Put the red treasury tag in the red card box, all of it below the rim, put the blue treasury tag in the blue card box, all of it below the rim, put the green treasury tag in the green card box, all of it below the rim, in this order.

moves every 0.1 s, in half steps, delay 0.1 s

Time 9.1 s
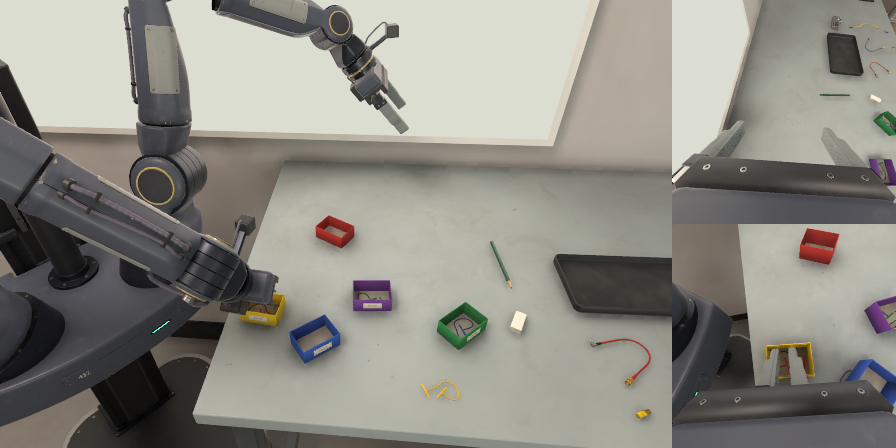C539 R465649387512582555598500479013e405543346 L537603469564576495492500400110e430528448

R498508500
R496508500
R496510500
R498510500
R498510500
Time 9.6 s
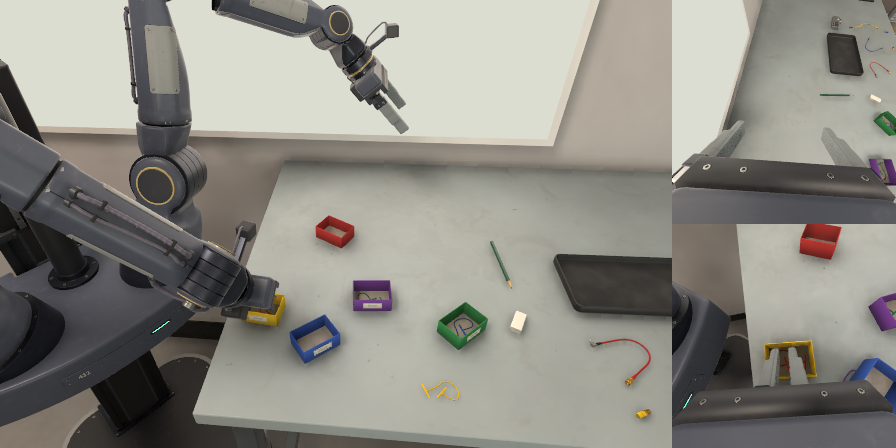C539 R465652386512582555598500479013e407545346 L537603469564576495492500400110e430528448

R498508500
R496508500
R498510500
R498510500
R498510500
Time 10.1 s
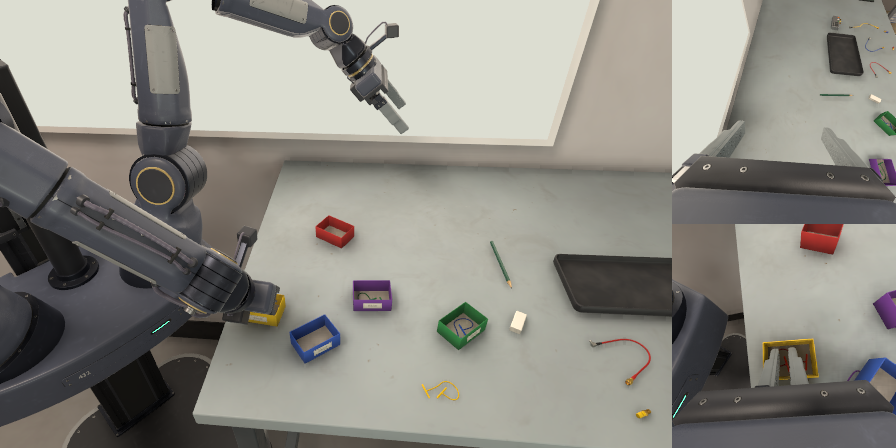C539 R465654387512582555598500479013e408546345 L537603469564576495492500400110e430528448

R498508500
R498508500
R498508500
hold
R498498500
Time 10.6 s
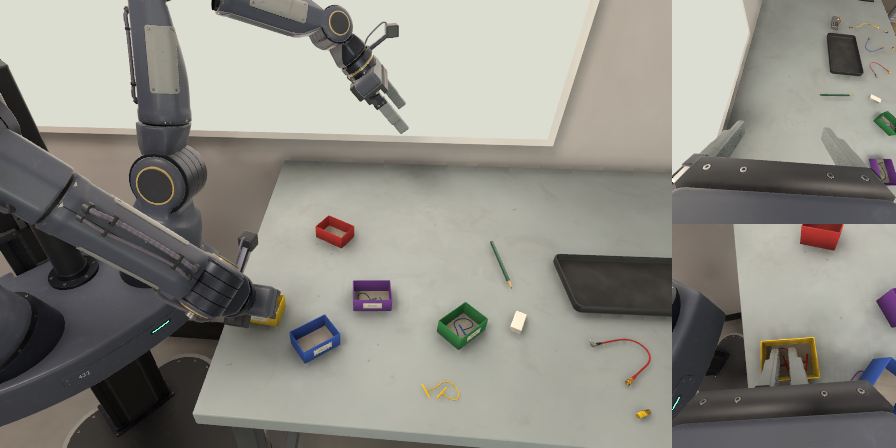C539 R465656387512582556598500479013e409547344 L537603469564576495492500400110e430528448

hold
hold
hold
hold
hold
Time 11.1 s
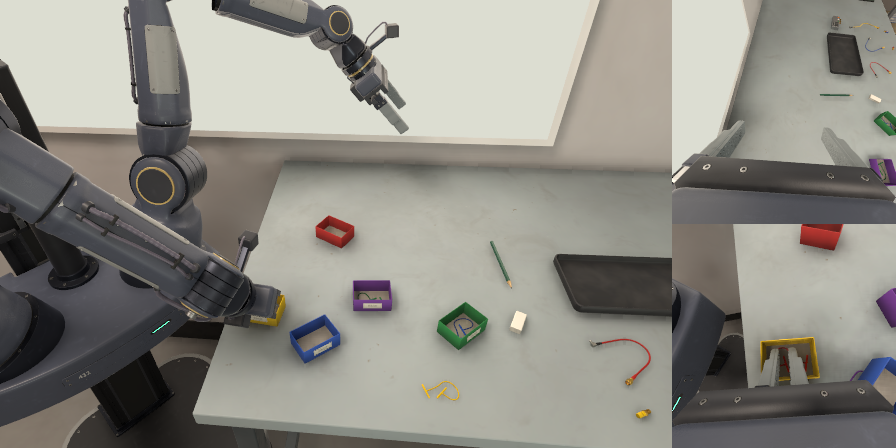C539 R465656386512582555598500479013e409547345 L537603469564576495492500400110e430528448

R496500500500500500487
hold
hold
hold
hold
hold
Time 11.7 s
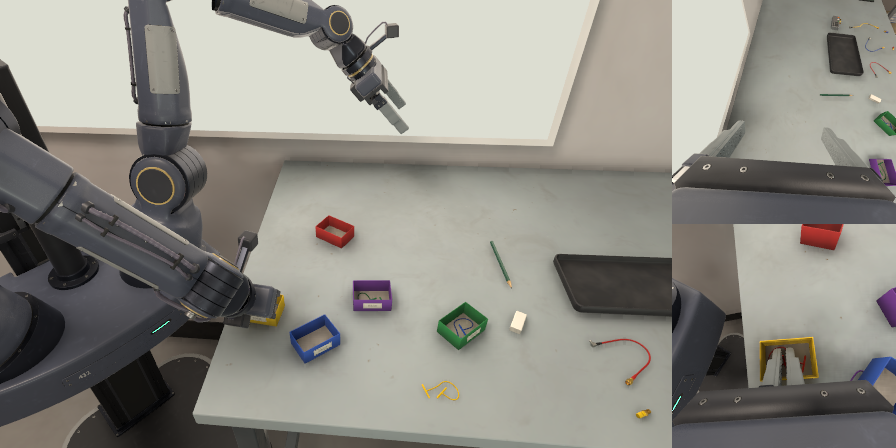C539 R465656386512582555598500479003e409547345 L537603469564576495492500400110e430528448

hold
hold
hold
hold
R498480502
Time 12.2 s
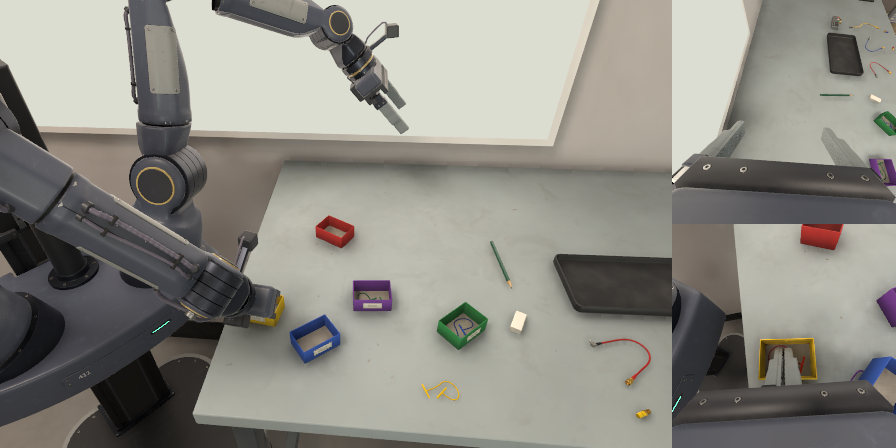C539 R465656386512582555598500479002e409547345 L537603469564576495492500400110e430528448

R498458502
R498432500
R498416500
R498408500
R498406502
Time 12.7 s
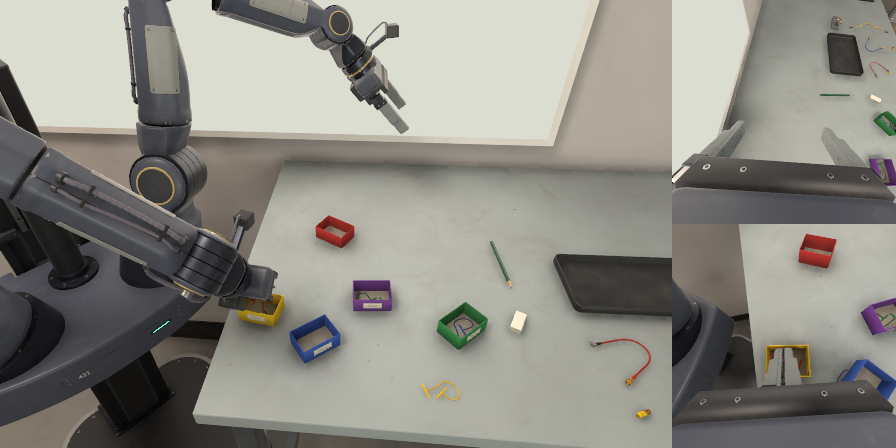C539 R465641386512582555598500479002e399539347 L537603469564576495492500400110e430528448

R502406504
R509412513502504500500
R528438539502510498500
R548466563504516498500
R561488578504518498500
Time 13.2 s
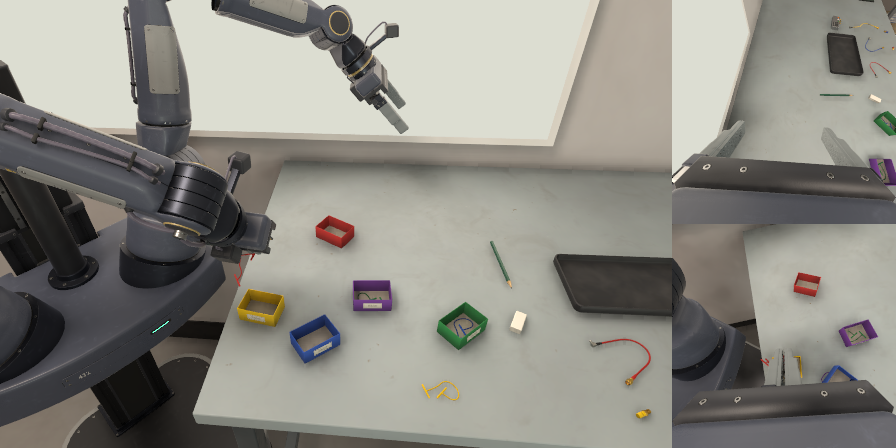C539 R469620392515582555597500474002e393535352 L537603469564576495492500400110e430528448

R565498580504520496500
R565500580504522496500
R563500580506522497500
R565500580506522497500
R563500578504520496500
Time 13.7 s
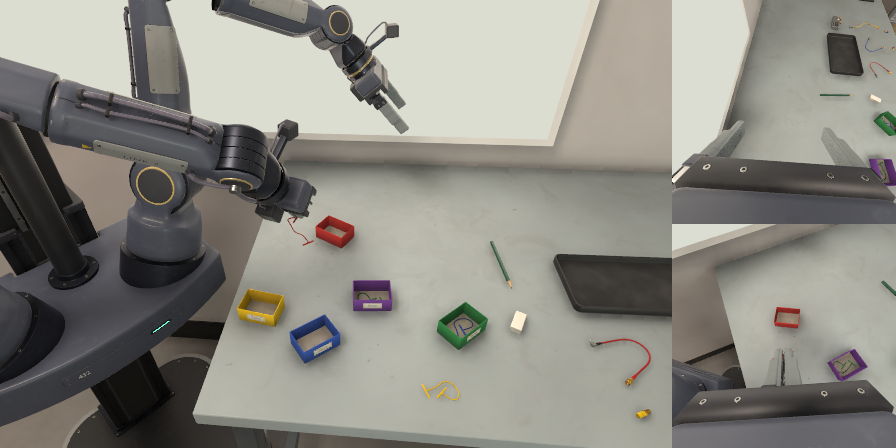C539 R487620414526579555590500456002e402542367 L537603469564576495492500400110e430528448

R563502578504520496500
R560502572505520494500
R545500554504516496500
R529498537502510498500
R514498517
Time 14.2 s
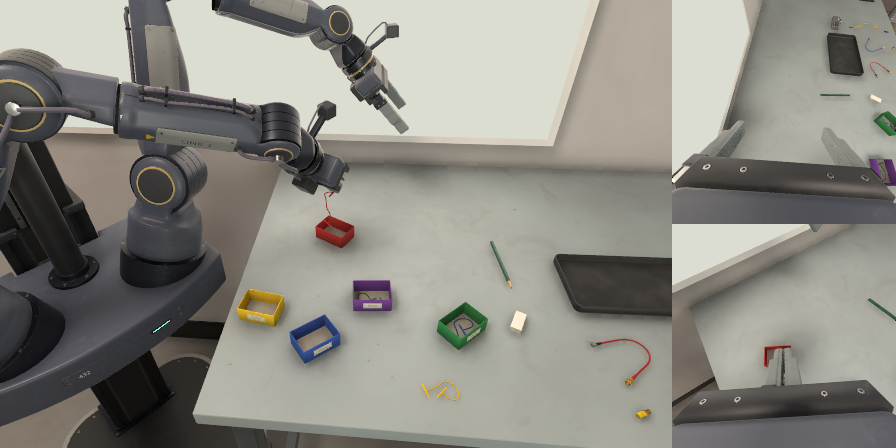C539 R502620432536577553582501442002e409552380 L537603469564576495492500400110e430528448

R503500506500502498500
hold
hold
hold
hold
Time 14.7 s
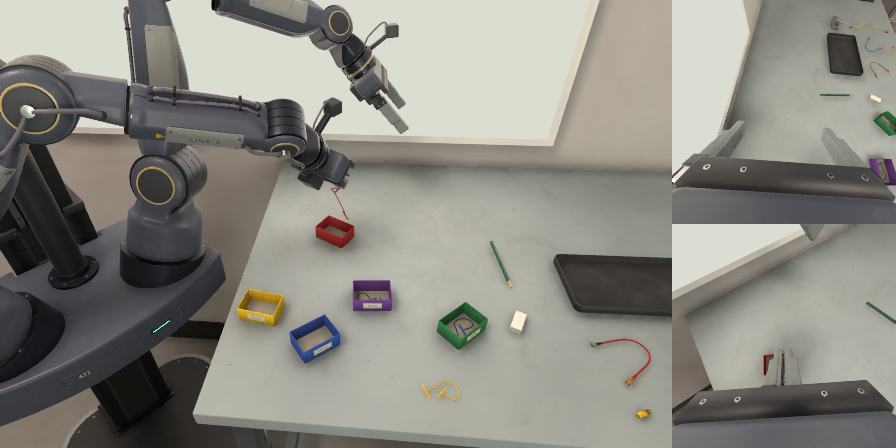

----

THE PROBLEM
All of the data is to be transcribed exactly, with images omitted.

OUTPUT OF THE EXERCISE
Put the red treasury tag in the red card box, all of it below the rim, put the blue treasury tag in the blue card box, all of it below the rim, put the green treasury tag in the green card box, all of it below the rim, in this order.

moves every 0.1 s, in half steps, delay 0.1 s

Time 9.1 s
C539 R465649387512582555598500479013e405543346 L537603469564576495492500400110e430528448

R498508500
R496508500
R496510500
R498510500
R498510500
Time 9.6 s
C539 R465652386512582555598500479013e407545346 L537603469564576495492500400110e430528448

R498508500
R496508500
R498510500
R498510500
R498510500
Time 10.1 s
C539 R465654387512582555598500479013e408546345 L537603469564576495492500400110e430528448

R498508500
R498508500
R498508500
hold
R498498500
Time 10.6 s
C539 R465656387512582556598500479013e409547344 L537603469564576495492500400110e430528448

hold
hold
hold
hold
hold
Time 11.1 s
C539 R465656386512582555598500479013e409547345 L537603469564576495492500400110e430528448

R496500500500500500487
hold
hold
hold
hold
hold
Time 11.7 s
C539 R465656386512582555598500479003e409547345 L537603469564576495492500400110e430528448

hold
hold
hold
hold
R498480502
Time 12.2 s
C539 R465656386512582555598500479002e409547345 L537603469564576495492500400110e430528448

R498458502
R498432500
R498416500
R498408500
R498406502
Time 12.7 s
C539 R465641386512582555598500479002e399539347 L537603469564576495492500400110e430528448

R502406504
R509412513502504500500
R528438539502510498500
R548466563504516498500
R561488578504518498500
Time 13.2 s
C539 R469620392515582555597500474002e393535352 L537603469564576495492500400110e430528448

R565498580504520496500
R565500580504522496500
R563500580506522497500
R565500580506522497500
R563500578504520496500
Time 13.7 s
C539 R487620414526579555590500456002e402542367 L537603469564576495492500400110e430528448

R563502578504520496500
R560502572505520494500
R545500554504516496500
R529498537502510498500
R514498517
Time 14.2 s
C539 R502620432536577553582501442002e409552380 L537603469564576495492500400110e430528448

R503500506500502498500
hold
hold
hold
hold
Time 14.7 s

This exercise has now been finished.